= Neddie Seagoon =

Character in The Goon Show (BBC radio)

Neddie Seagoon was a character in the 1950s British radio comedy show The Goon Show. He was created and performed by Welsh comedian Harry Secombe. Seagoon was usually the central character of a Goon Show episode, with most plots involving or revolving around him.

An affable but gullible idiot, Neddie is often chronically poor and/or part of the Government (such as "The Strolling Prime Minister of No Fixed Address" or some other civil service title). Seagoon frequently falls prey to the schemes of Hercules Grytpype-Thynne (Sellers) and Count Jim Moriarty (Milligan), often alongside Bluebottle (Sellers), Eccles (Milligan), and Major Bloodnok (Sellers).

Sharing his actor's Welsh heritage, Neddie's appearance was also based on Secombe's own likeness, exaggerated for comic effect - often described as very short, round and immensely fat. He also suffers from duck's disease (short legs), and shares Secombe's tenor voice, as used to identify him in "The Mystery of the Fake Neddie Seagoons". He also appears to have been Major Bloodnok's batman at some point of time.

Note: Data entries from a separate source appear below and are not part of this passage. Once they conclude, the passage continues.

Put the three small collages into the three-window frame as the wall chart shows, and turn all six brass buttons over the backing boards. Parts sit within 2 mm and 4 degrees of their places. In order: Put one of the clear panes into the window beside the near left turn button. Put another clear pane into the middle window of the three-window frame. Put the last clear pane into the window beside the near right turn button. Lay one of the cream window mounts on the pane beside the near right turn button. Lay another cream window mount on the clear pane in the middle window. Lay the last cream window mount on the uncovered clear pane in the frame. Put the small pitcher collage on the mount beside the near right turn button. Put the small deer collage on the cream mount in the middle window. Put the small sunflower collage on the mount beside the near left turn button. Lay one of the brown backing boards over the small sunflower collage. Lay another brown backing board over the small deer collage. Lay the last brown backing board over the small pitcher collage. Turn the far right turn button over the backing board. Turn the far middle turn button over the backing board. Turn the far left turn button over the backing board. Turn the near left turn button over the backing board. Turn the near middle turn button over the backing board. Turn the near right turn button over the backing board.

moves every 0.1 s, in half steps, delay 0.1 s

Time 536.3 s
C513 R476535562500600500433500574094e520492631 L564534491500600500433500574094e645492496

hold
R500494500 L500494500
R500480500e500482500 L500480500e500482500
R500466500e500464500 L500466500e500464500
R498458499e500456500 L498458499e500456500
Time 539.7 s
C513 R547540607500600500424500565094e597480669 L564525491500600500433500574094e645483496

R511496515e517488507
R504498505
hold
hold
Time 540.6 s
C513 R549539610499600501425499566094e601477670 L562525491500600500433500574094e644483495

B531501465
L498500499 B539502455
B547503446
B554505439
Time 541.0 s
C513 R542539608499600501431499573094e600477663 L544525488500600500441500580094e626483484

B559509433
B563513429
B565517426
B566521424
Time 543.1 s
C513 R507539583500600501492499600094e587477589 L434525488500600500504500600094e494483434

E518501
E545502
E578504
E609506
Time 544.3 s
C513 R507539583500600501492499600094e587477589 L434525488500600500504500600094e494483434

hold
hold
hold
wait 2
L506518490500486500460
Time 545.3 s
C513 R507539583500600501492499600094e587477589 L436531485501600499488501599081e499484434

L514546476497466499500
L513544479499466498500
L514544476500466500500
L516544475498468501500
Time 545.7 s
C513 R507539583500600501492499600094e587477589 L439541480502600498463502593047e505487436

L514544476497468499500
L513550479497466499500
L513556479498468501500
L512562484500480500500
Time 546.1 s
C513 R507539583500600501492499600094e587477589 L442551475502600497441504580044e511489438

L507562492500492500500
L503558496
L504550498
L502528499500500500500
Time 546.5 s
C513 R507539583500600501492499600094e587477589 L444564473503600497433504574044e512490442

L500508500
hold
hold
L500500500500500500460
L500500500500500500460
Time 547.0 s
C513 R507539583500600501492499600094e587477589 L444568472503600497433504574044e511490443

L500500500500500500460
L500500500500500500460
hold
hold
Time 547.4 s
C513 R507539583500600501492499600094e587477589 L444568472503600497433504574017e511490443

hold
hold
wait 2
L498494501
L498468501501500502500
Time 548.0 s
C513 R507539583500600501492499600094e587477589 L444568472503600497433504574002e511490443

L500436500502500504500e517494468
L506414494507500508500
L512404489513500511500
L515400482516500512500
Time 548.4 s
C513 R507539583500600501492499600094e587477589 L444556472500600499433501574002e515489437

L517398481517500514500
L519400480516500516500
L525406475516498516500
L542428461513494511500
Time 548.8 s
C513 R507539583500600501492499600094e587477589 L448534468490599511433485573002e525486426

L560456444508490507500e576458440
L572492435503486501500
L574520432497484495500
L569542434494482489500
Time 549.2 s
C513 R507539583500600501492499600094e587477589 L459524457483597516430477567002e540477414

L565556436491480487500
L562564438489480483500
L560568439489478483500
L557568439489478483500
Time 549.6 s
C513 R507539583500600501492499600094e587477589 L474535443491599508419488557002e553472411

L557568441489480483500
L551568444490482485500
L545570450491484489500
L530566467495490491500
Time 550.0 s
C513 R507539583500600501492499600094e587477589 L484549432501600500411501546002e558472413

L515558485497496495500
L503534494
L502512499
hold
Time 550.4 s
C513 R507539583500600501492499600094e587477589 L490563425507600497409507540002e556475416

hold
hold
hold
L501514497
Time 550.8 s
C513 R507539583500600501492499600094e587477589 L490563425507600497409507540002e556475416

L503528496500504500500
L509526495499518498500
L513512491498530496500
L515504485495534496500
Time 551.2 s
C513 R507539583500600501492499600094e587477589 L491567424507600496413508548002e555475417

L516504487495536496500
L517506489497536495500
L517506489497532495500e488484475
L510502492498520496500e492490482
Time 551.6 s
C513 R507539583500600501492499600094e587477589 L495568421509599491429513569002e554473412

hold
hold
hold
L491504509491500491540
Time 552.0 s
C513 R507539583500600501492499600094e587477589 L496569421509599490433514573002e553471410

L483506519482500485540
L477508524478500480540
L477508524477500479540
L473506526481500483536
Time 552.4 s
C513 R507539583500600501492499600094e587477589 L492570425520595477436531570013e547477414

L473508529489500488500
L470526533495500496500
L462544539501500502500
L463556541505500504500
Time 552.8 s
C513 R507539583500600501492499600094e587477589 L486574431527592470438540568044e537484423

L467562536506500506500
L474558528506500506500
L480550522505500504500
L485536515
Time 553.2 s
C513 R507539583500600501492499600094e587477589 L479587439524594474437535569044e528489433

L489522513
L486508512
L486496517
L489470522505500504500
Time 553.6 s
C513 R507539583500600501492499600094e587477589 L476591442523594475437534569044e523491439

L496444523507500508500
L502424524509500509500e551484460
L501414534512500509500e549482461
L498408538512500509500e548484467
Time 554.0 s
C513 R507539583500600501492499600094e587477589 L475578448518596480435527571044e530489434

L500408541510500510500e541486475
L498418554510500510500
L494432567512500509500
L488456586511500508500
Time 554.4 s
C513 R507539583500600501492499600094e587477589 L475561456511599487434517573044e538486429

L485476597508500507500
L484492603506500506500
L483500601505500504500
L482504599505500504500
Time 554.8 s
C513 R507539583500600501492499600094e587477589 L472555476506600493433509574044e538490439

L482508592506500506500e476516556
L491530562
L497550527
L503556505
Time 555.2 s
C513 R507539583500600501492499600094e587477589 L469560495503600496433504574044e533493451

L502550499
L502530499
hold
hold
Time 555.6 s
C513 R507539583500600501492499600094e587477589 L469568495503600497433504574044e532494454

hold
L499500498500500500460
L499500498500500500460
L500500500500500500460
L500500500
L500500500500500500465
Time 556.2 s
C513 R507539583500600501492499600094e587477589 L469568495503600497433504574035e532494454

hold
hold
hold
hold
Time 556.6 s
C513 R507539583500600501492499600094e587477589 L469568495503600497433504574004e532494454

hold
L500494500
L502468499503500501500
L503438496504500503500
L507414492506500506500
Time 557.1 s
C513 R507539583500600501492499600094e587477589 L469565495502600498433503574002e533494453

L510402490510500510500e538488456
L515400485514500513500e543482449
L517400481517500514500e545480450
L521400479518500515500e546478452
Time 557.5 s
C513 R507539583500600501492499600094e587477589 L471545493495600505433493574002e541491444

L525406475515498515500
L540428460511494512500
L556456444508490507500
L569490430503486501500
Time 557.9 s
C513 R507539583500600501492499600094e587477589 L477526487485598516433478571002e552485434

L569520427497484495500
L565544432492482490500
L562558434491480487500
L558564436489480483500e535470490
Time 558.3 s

Alongside announcer Wallace Greenslade, Neddie often greeted the audience at the beginning of the show, referring to them as "folks" or "Dear Listeners". He would often step out of the frame of the story, explaining elements of the storyline to the audience or narrating some of the plot.

Seagoon had several catch-phrases, seemingly random gibberish that became his trademarks, such as "Ying tong yiddle I po!” (followed by a shout of “GOOD!” by someone else) and "Needle-nardle-noo". He would also express intense surprise by repeating the word "What?!" rapidly and in rising pitch, as "Whatwhatwhatwhatwhatwhatwhatwhatwhatwhatwhatwhat?" which generally devolves into chicken-like squawking when a high enough pitch is reached, and would do likewise with the word "Yes?" as "Yesyesyesyesyesyes?", generally motivating Grytpype-Thynne to request "Please. Don't do that." Seagoon also occasionally spouts patriotical nonsense, at which Grytpype says, "You silly twisted boy, you" or, on at least one occasion, "You twit."